Bug #396
Long sequences take long to analyse
| Status: | Closed | Start: | 06/08/2010 | |
|---|---|---|---|---|
| Priority: | Low | Due date: | ||
| Assigned to: | Stijn Imbrechts | % Done: | 100% |
|
| Category: | - | Spent time: | - | |
| Target version: | - |
Description
REPORTER:
PLATFORM/OS:
Windows XP SP2, IE8
COMPONENT:
Viral isolates
SUMMARY:
RegaDB takes a bit too long to align large sequences. My quick tests indicate roughly 2 minutes for 8000 base pairs
REPRODUCE:
Click patient 74921073 >> click Viral Isolates >> click Add >> capture dummy data in the required fields and upload the attachment >> click OK >> Click Proteins tab (please delete the sequence if you used the live database! – it doesn’t belong to this patient)
ACTUAL RESULT:
RegaDB shows “Aligning!...” for roughly 2 minutes before the amino acid list appears
EXPECTED RESULT:
Is it technically possible for the Amino acid list to generate a little quicker?
NOTE:
Reported by Kristel, verified by Fossie. On Kristel’s PC it takes a whole lot longer to align. When we start using RegaDB for HCV data where sequences tend to be longer, it would be nice if the analysis runs as fast as technically possible.
History
Updated by Stijn Imbrechts almost 2 years ago
- % Done changed from 0 to 70
We have been developing and testing a C++ version of the alignment procedure which will run as a webservice on our own server.

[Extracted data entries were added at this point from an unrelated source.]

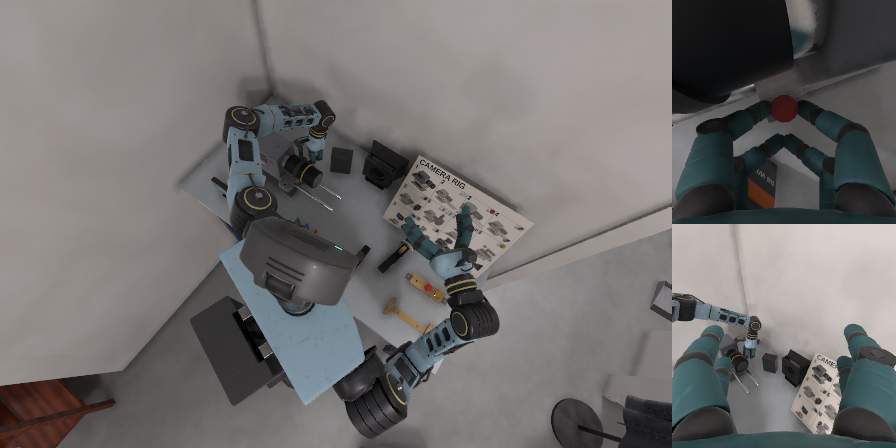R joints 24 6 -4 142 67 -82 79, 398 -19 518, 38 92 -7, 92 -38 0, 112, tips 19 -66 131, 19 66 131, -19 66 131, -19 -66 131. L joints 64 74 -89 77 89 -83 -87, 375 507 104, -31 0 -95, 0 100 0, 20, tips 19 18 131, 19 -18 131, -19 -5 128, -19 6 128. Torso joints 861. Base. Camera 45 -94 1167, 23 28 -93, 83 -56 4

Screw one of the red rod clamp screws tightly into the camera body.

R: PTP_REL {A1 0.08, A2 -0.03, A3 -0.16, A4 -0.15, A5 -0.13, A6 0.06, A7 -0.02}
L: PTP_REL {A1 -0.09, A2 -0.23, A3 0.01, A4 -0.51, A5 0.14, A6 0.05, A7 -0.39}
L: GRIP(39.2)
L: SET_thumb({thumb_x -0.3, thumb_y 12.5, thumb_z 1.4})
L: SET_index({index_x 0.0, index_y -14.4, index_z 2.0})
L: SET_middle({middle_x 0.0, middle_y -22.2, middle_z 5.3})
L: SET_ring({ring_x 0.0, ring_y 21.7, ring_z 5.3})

This will increase the speed considerably because this version is just plain faster but it will run on faster hardware as well.

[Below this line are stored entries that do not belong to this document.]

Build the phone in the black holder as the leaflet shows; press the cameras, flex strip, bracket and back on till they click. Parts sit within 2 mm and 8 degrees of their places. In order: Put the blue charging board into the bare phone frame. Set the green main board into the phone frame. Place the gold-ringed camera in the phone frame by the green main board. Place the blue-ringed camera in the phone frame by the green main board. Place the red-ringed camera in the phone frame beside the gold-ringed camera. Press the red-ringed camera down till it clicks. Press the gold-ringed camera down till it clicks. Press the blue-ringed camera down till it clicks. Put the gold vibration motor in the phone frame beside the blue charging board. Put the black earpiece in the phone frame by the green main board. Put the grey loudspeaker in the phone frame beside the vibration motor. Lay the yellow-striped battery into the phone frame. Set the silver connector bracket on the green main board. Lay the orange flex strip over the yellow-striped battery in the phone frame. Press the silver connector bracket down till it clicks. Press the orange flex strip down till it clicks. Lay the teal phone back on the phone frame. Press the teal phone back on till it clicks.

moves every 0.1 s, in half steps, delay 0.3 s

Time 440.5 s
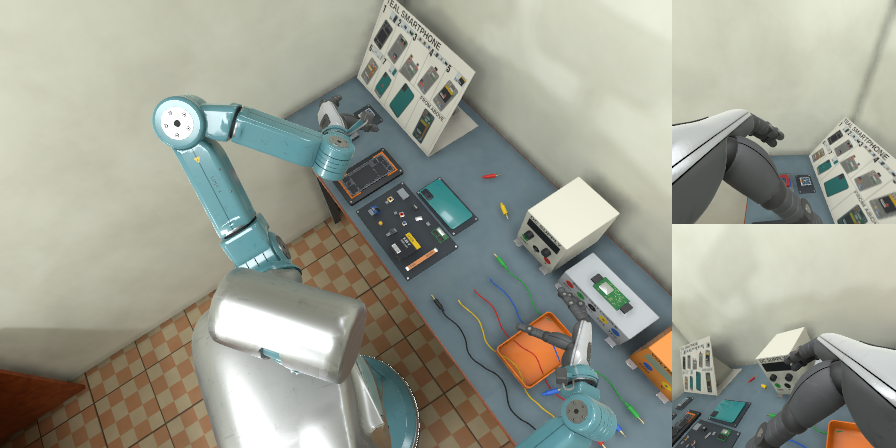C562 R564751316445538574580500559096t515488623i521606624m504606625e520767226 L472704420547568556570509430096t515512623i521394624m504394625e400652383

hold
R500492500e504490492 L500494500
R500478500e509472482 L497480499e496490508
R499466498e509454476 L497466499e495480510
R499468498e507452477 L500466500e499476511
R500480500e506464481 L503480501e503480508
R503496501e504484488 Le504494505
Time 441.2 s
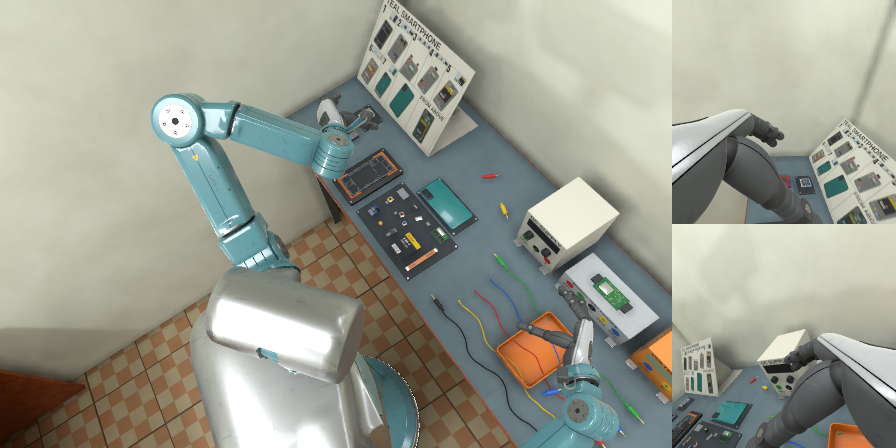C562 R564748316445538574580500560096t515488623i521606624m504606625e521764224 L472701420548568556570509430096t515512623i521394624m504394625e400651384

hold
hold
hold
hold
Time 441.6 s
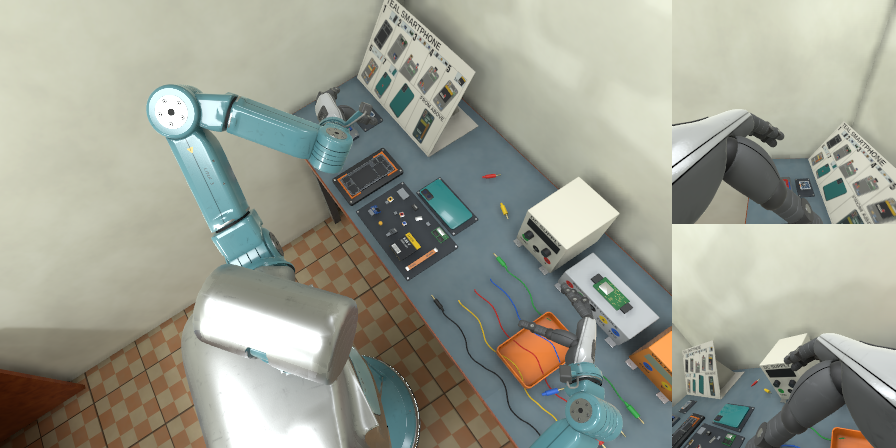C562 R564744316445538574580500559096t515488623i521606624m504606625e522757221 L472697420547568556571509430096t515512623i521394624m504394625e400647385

I'll increase the amount of RAM the GHB installation is allowed to use, that could speed things up a little.
Updated by Pieter Libin almost 2 years ago
good opportunity to finish this job,
I'll finalize the test script we need to use to do the final testing
Updated by Stijn Imbrechts almost 2 years ago
working on this right now, but this requires a lot of testing
I'm confident the alignment is now consistently better than the current implementation, but there could still be problems in some rare, exceptional cases. eta 2-3 weeks
Updated by Fossie Ferreira almost 2 years ago
This was fixed along with the codon deletion/insertion thing, wasn't it?
Updated by Stijn Imbrechts almost 2 years ago
No, that was a visualization error which had no impact on performance.
Updated by Fossie Ferreira over 1 year ago
Will this be done in time for the Nov 5th meeting? I'm thinking it may be a good time to brief us on the pros and cons of the new development.
Updated by Stijn Imbrechts over 1 year ago
- Status changed from New to Feedback
forgot to mention this, but since last week the UZ installation has been using C++ alignment
so the meeting is a good time to get some feedback about this
Updated by Pieter Libin over 1 year ago
can we also run the tests on the final result, as me and gertjan prepared?
the c++ alignment, is this the default alignment as it was available in sequencetool, or did you already implement a new alignment algorithm?
Updated by Stijn Imbrechts over 1 year ago
it's the default needleman-wunsch alignment
libseq:regadb
sequencetool:regadb_align
regadb:test_cpp_align
Updated by Fossie Ferreira over 1 year ago
user feedback from meeting: "feedback from Yoeri: works well, according to Kristel still problems with full-genomes (program gets stuck)"
Updated by Fossie Ferreira over 1 year ago
- File Ref.fasta added
To test it, I added a dummy patient with ID 99, uploaded the FASTA file "ref" (attached here) and let it run. The sequence is 8667 base pairs. The alignment was still running after 10 minutes.
Updated by Stijn Imbrechts over 1 year ago
I think this was due to a problem with the server that hosts the alignment webservice. There was no hard disk space left due to temporary files created by another webservice. Have set up a cron job which checks every 10min if disk usage is above 95% and if so, removes these files.
Updated by Fossie Ferreira over 1 year ago
I tested that same sequence again from the update 15. I stopped counting after 4 minutes. How long is it supposed to take?
Updated by Stijn Imbrechts 10 months ago
- Status changed from Feedback to Resolved
Updated by Fossie Ferreira 10 months ago
- Status changed from Resolved to Closed
9007 basepair sequence took less that 10 seconds to align. Fixed confirmed, thanks.